Das Stück in aller Kürze: Chlestakow, ein kleiner Beamter mit großem Hang zu gutem Essen und Trinken, wird von einer korrupten Stadtgesellschaft für einen Revisor gehalten – und daher gefürchtet. Aus Angst davor, mit ihren nicht immer ganz gesetzestreuen Machenschaften aufzufliegen, überhäufen sie ihn mit Bestechungsgeldern. „Mateja hatte die Idee, ihm eine kindliche Naivität zu verpassen“, sagt Tim Werths und setzt nach: „Im Gegensatz zu den restlichen Stadtbewohner*innen hat er nichts Berechnendes oder Boshaftes an sich. Er nimmt die Dinge einfach, wie sie kommen, und trägt eigentlich den Wunsch in sich, dazuzugehören und geachtet zu werden.“

Die Arbeit mit Mateja Koležnik sei auf positive Weise überfordernd, fügt er lachend hinzu. „Sie ist wahnsinnig schnell. Wir sind bereits am zweiten Probentag auf die Bühne gegangen. Und man bekommt so viele Informationen auf einmal, dass ich teilweise das Gefühl hatte, mein Kopf platzt“, erinnert er sich an die erste Probenphase. In dieser Überforderung liege für ihn aber auch ein großer Reiz, ergänzt er. „Ich bin sowieso sehr offen und lasse mich gerne auf neue Erfahrungen und Ansätze ein.“

Im Falle von Mateja Koležnik bedeutet das, sich auch dafür zu öffnen, hin und wieder mit dem Rücken zum Publikum zu spielen. Was im ersten Moment paradox klingt, gehört zur Regiehandschrift der slowenischen Regisseurin.
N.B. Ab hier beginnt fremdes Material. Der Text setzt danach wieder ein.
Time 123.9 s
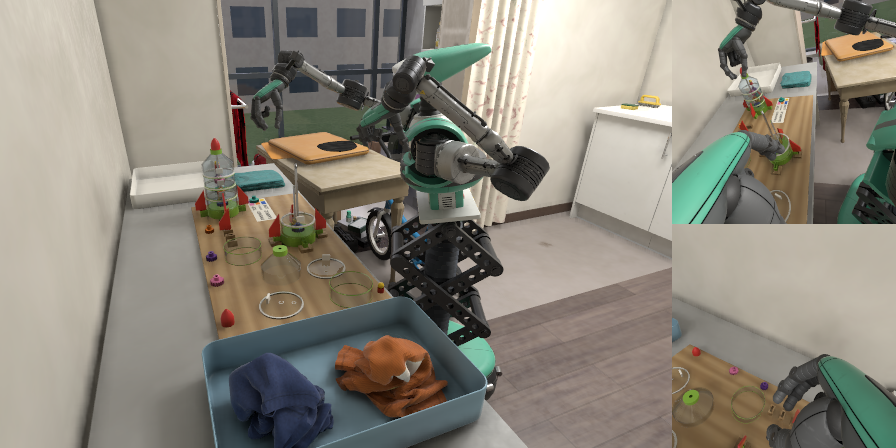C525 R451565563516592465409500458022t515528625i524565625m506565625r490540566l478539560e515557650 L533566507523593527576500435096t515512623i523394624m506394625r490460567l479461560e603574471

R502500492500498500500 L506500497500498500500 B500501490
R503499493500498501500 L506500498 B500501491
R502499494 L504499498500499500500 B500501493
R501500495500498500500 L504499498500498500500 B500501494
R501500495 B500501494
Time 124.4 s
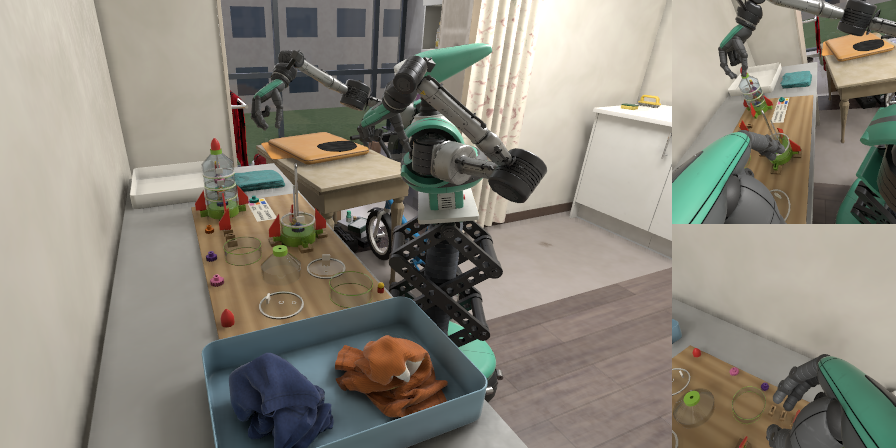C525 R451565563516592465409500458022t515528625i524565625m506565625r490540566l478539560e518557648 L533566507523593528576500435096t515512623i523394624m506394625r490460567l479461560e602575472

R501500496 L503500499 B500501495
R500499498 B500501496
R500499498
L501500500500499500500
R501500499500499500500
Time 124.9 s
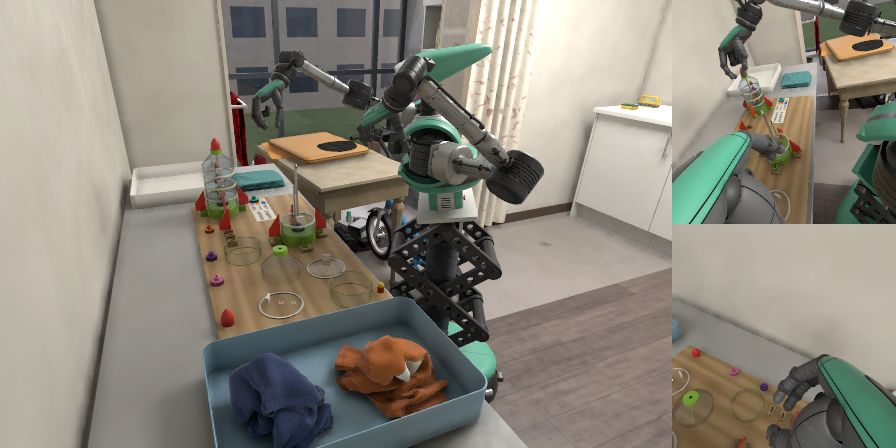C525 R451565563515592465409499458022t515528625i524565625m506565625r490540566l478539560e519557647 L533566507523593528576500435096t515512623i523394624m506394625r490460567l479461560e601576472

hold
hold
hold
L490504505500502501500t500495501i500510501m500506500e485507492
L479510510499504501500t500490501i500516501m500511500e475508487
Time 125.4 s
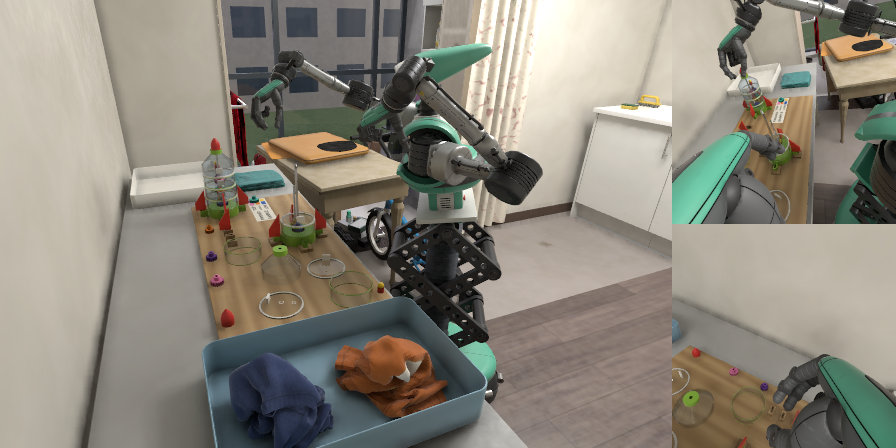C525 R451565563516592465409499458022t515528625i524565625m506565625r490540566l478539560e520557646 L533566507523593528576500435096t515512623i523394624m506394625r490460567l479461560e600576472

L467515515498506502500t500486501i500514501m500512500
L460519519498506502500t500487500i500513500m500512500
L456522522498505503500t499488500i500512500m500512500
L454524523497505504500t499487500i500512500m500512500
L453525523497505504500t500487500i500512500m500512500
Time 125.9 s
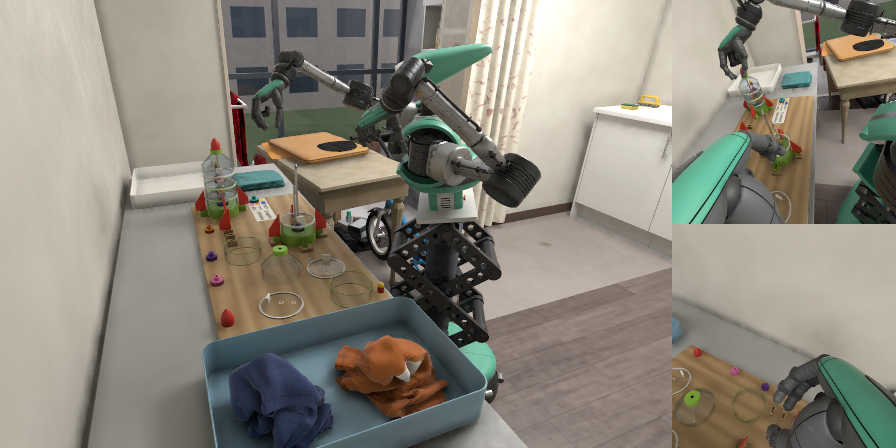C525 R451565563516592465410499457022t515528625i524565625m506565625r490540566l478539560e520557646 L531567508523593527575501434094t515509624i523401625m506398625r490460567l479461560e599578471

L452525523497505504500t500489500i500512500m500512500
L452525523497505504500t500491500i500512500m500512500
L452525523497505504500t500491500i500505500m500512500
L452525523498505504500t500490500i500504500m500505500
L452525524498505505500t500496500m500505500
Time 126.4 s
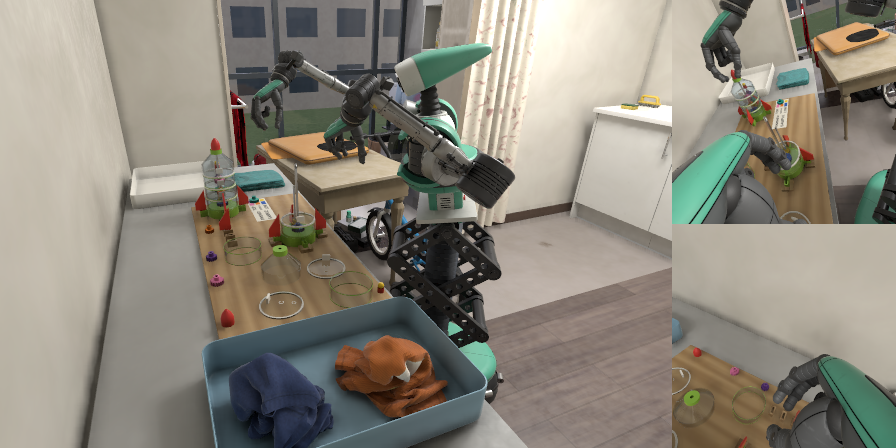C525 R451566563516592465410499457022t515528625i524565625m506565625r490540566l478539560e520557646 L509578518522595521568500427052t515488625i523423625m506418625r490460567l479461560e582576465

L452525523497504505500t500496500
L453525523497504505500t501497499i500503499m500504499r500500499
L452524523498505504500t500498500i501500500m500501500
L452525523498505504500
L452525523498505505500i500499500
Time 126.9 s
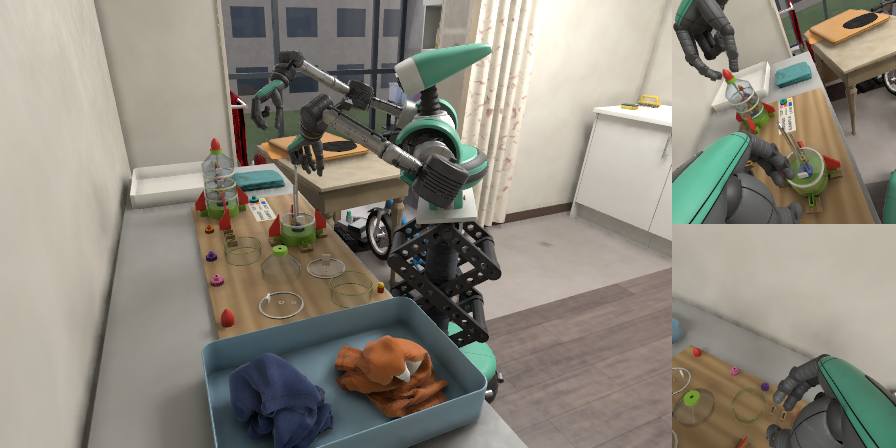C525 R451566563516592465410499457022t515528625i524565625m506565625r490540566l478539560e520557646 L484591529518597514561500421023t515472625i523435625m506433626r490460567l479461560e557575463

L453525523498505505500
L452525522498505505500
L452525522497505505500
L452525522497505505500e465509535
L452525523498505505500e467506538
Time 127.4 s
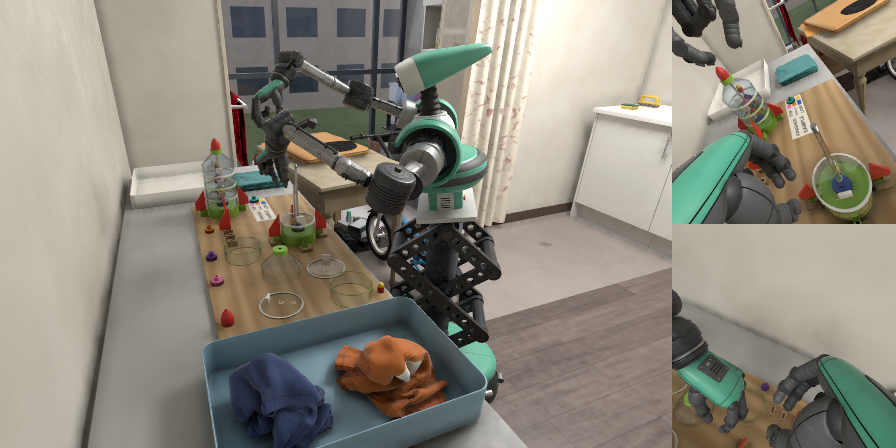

Dass eine vom Publikum abgewandte Körperhaltung für ihn bedeutet, auf der Bühne eigene Instinkte zu unterbinden, glaubt man Tim Werths sofort. Denn auch abseits der Bühne ist er jemand, dem man auf jeden Fall eine große Zugewandtheit attestieren würde. Er finde den Ansatz aber total spannend, betont er.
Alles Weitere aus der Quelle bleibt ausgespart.